Что, опыт с человеком оказался неудачным? Он закончился неудачей уже в эпоху Адама. Возникает, правда, один вопрос: проявим ли мы достаточно изобретательности, чтобы выглядеть новаторами, чтобы что-нибудь добавить к этой неудаче?
Ну а пока давайте упорствовать в нашей человеческой несостоятельности, будем вести себя как шуты Грехопадения, будем ужасно легкомысленны!
Я так расстроен тем, что не присутствовал при разрыве земли с солнцем, что утешить меня могла бы только перспектива увидеть, как люди порвут с землей.
В былые времена переход от одного противоречия к другому совершался степенно; мы же сталкиваемся одновременно с таким их количеством, что уже даже не знаем, к какому из них привязываться, а какое решать.

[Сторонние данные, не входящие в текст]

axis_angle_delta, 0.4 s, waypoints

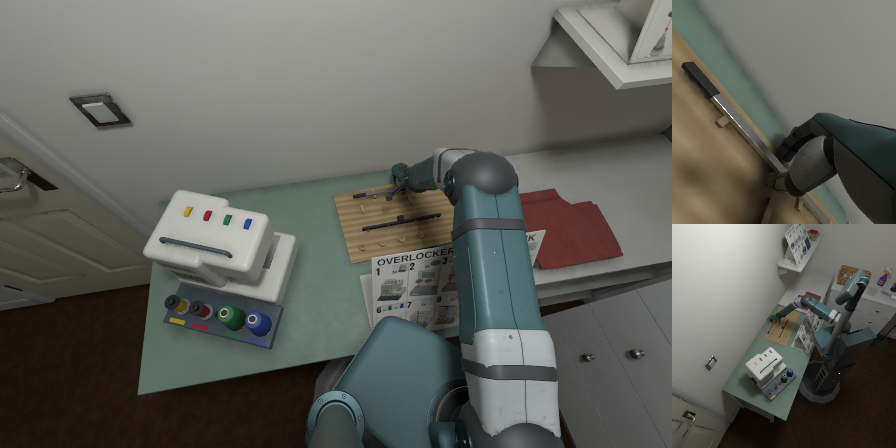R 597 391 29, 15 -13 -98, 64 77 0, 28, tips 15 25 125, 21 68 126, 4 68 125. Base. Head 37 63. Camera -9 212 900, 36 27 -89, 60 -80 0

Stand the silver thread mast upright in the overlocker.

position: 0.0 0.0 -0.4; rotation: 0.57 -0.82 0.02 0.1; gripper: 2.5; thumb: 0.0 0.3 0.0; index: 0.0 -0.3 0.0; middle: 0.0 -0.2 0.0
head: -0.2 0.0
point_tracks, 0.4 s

Закоренелые рационалисты, неспособные ни смириться с Судьбой, ни обнаружить в ней смысл, мы считаем себя центром наших действий и искренне считаем, будто разлагаемся по собственной воле. Стоит какому-то очень важному событию войти в нашу жизнь, как судьба из прежде неопределенной и абстрактной превращается для нас в нечто вроде сенсации. Так каждый из нас по-своему вступает в зону Иррационального.
Цивилизация на исходе из удачной аномалии, каковой она была, вписывается, увядая, в норму, начинает равняться на какие-нибудь заурядные нации, терпит неудачу за неудачей и конвертирует свою участь в уникальную проблему. Великолепным примером подобной одержимости своей долей является Испания. Продемонстрировав в эпоху конкистадоров возможности сверхчеловеков со звериным оскалом, она затем, предоставив своим добродетелям и своему гению тихо плесневеть, принялась размышлять о своем прошлом, составлять списки своих упущений; влюбленная в свой упадок, она как бы пересмотрела систему ценностей. При этом нельзя не заметить, что подобный исторический мазохизм перестает быть отличительной чертой Испании, что он становится климатом и как бы даже рецептом упадка для целого континента.
В наши дни, обращаясь к теме бренности цивилизаций, уже любой неграмотный может поспорить по части мороза по коже и с Гиббоном, и с Ницше, и со Шпенглером.
Конец истории, конец человека – стоит ли серьезно думать о таких вещах? – это события отдаленного будущего, которое Смятение – жадное до надвигающихся катастроф – желает во что бы то ни стало приблизить.
Запад
Запад напрасно подыскивает себе форму агонии, достойную его прошлого.
Дон Кихот – молодость своей цивилизации: он придумывал себе события; мы же не знаем, как ускользнуть от тех событий, которые на нас наступают.
Восток склонился над цветами и выбрал отрешенность. Мы же противопоставляем ему машины и усилие, да еще эту всевозрастающую меланхолию – последнюю судорогу Запада.
Как же это грустно – видеть великие нации выпрашивающими себе еще немного будущего в качестве добавки!
Наша эпоха будет отмечена романтизмом людей без родины. Уже сейчас формируется образ мира, где ни у кого не будет права гражданства.
В любом сегодняшнем гражданине живет будущий чужак.
Тысяча лет войн сплотили Запад; один век «психологии» довел его до полного изнеможения.
С помощью сект толпа приобщается к Абсолюту, а народ обнаруживает свою жизненную силу. Именно они подготовили в России Революцию и славянское половодье.